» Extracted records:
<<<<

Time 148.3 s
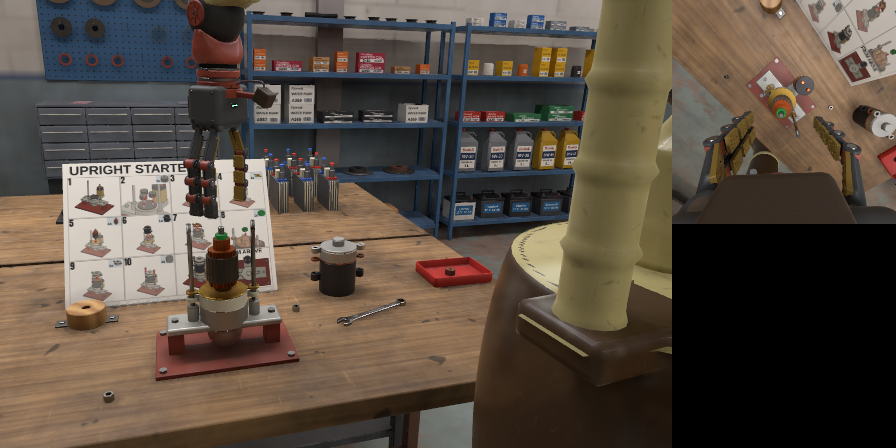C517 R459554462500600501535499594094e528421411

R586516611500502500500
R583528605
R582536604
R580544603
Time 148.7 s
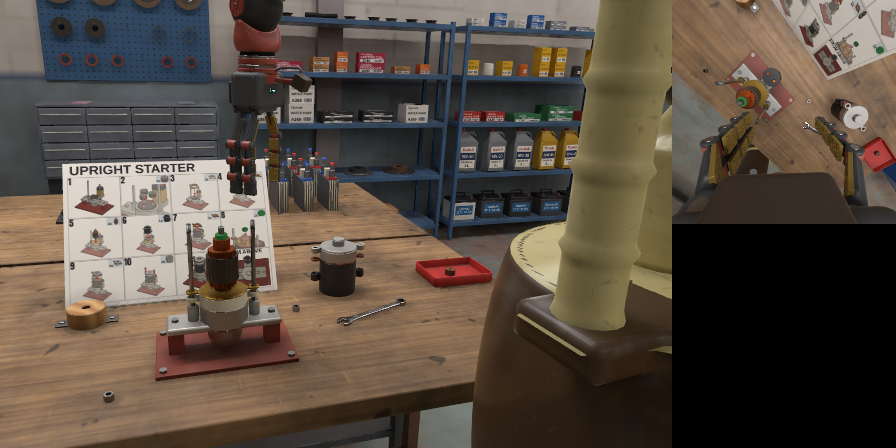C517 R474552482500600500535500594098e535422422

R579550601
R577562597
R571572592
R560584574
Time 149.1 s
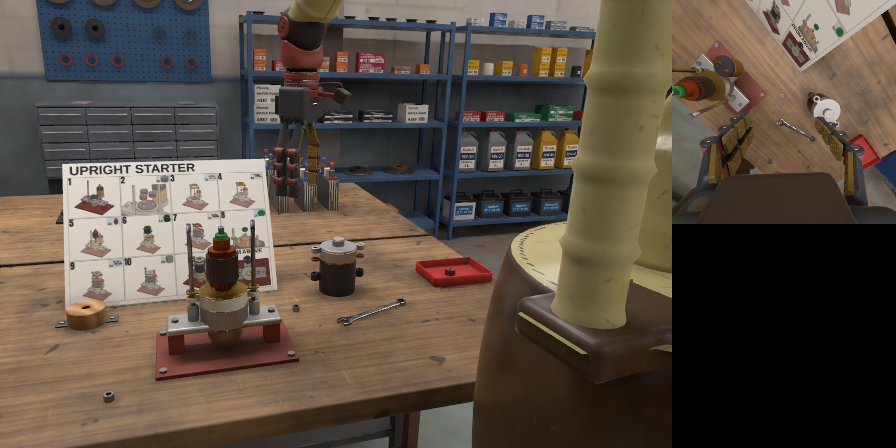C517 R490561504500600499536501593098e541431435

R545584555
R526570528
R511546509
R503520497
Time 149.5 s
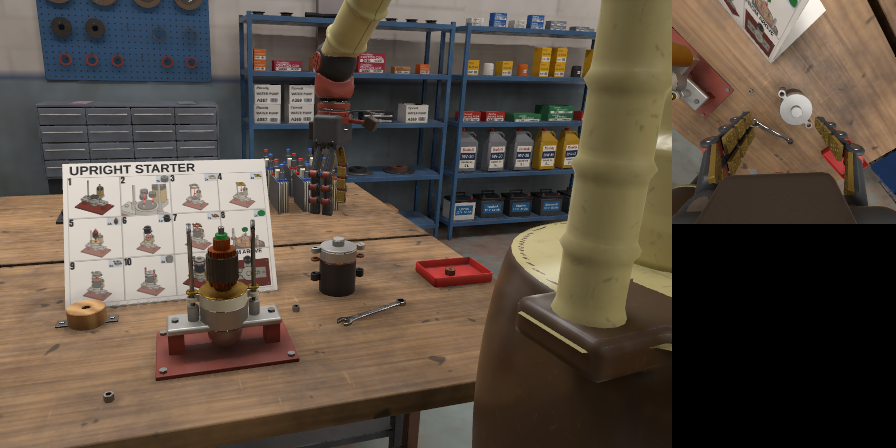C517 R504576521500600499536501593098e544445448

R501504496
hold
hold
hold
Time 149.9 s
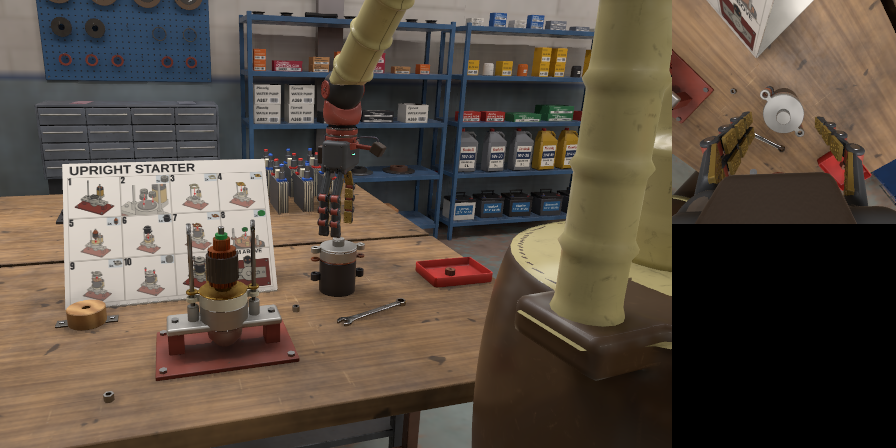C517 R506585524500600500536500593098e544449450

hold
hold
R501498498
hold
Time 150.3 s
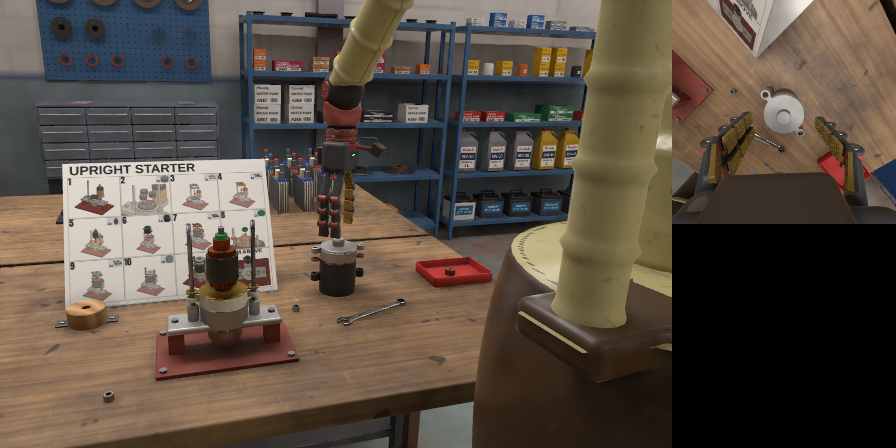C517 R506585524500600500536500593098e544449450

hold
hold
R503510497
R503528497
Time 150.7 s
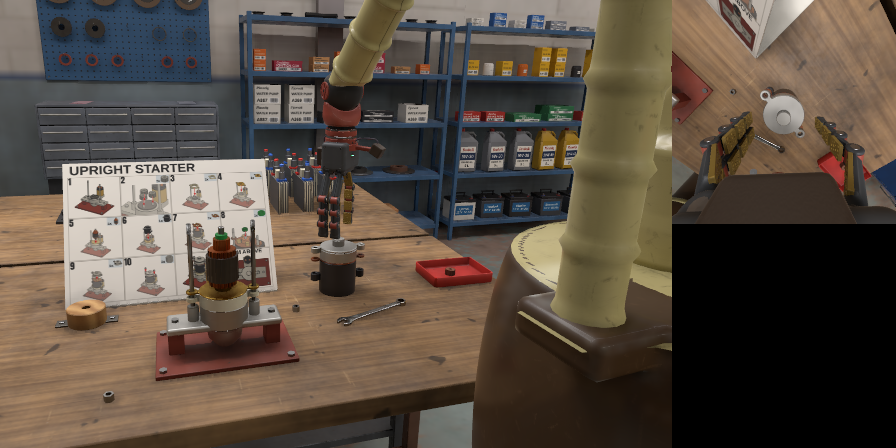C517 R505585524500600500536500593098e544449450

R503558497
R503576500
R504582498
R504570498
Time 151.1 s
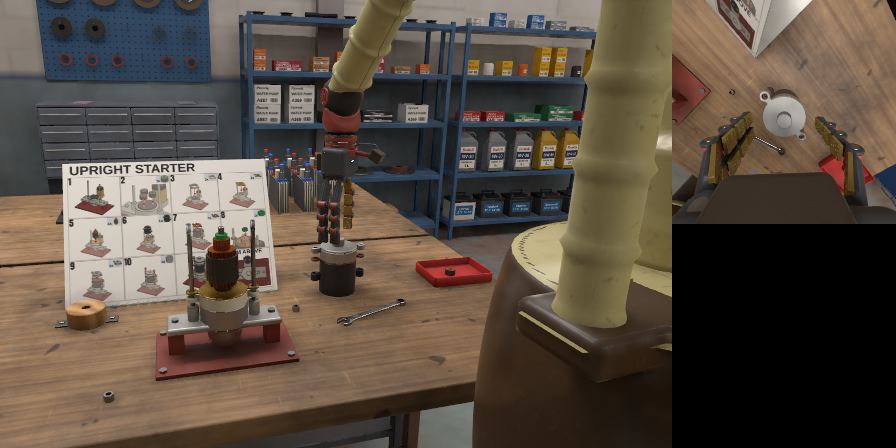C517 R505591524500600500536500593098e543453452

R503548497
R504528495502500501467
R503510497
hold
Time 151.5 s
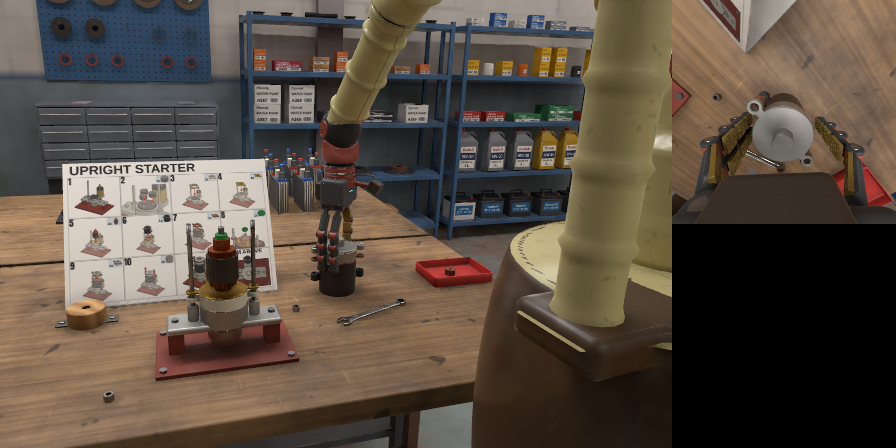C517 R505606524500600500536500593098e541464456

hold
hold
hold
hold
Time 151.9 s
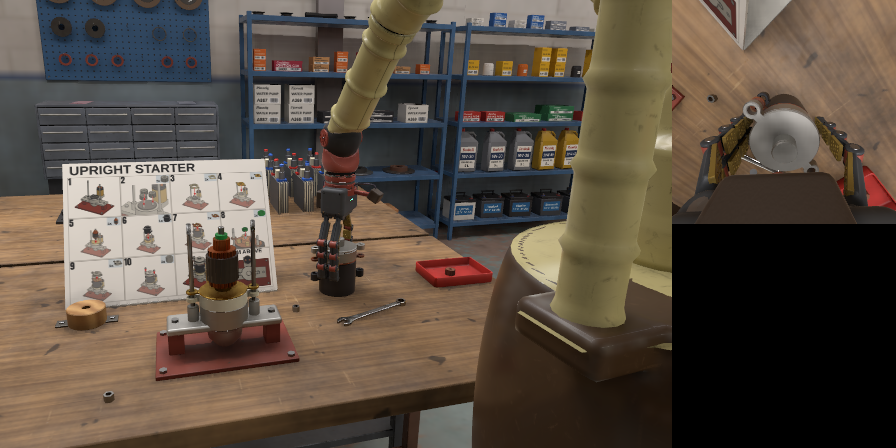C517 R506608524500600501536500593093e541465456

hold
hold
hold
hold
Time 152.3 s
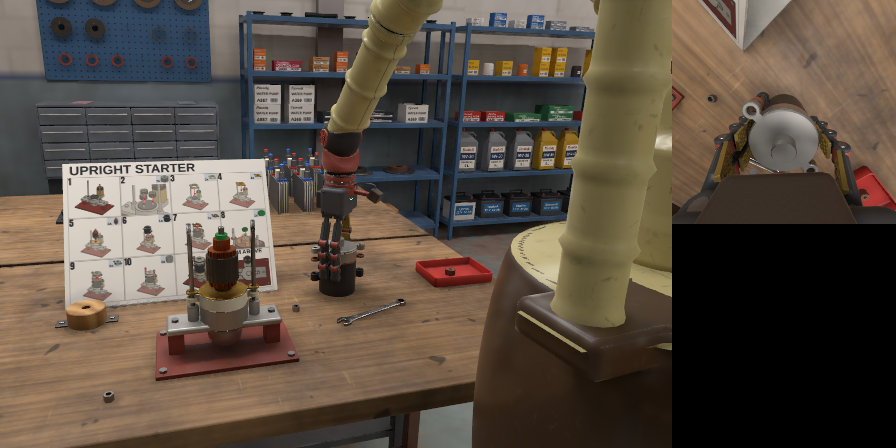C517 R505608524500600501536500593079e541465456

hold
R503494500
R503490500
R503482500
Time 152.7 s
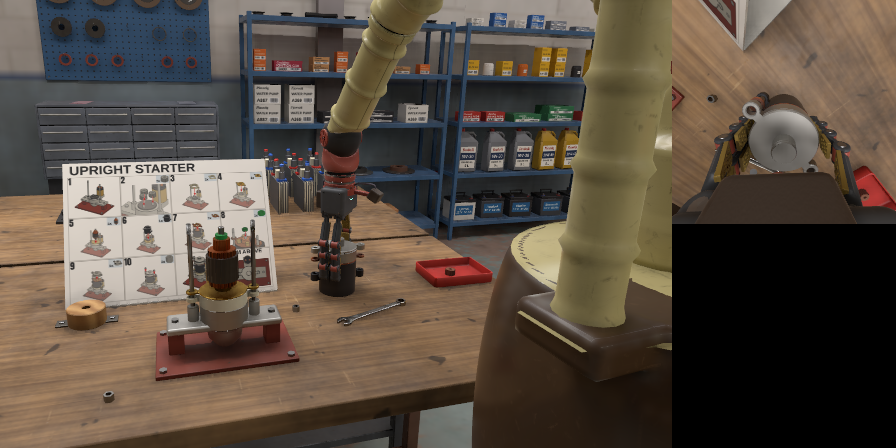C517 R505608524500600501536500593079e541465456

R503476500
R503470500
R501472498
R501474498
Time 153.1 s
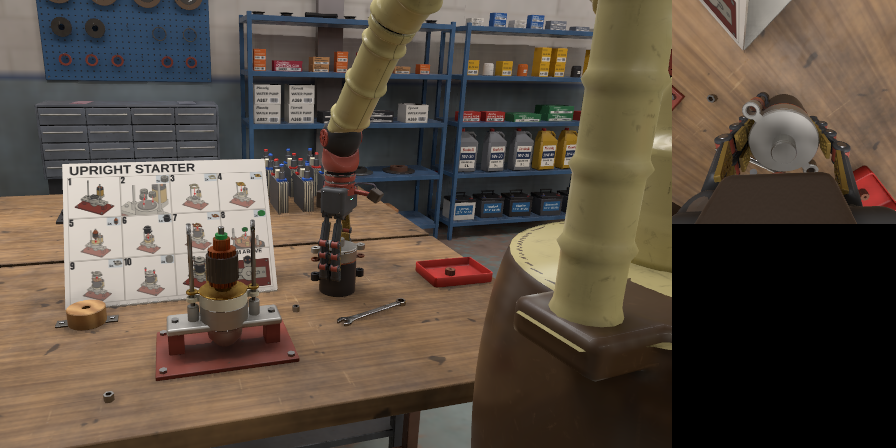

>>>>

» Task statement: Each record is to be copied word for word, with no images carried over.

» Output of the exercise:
Time 148.3 s
C517 R459554462500600501535499594094e528421411

R586516611500502500500
R583528605
R582536604
R580544603
Time 148.7 s
C517 R474552482500600500535500594098e535422422

R579550601
R577562597
R571572592
R560584574
Time 149.1 s
C517 R490561504500600499536501593098e541431435

R545584555
R526570528
R511546509
R503520497
Time 149.5 s
C517 R504576521500600499536501593098e544445448

R501504496
hold
hold
hold
Time 149.9 s
C517 R506585524500600500536500593098e544449450

hold
hold
R501498498
hold
Time 150.3 s
C517 R506585524500600500536500593098e544449450

hold
hold
R503510497
R503528497
Time 150.7 s
C517 R505585524500600500536500593098e544449450

R503558497
R503576500
R504582498
R504570498
Time 151.1 s
C517 R505591524500600500536500593098e543453452

R503548497
R504528495502500501467
R503510497
hold
Time 151.5 s
C517 R505606524500600500536500593098e541464456

hold
hold
hold
hold
Time 151.9 s
C517 R506608524500600501536500593093e541465456

hold
hold
hold
hold
Time 152.3 s
C517 R505608524500600501536500593079e541465456

hold
R503494500
R503490500
R503482500
Time 152.7 s
C517 R505608524500600501536500593079e541465456

R503476500
R503470500
R501472498
R501474498
Time 153.1 s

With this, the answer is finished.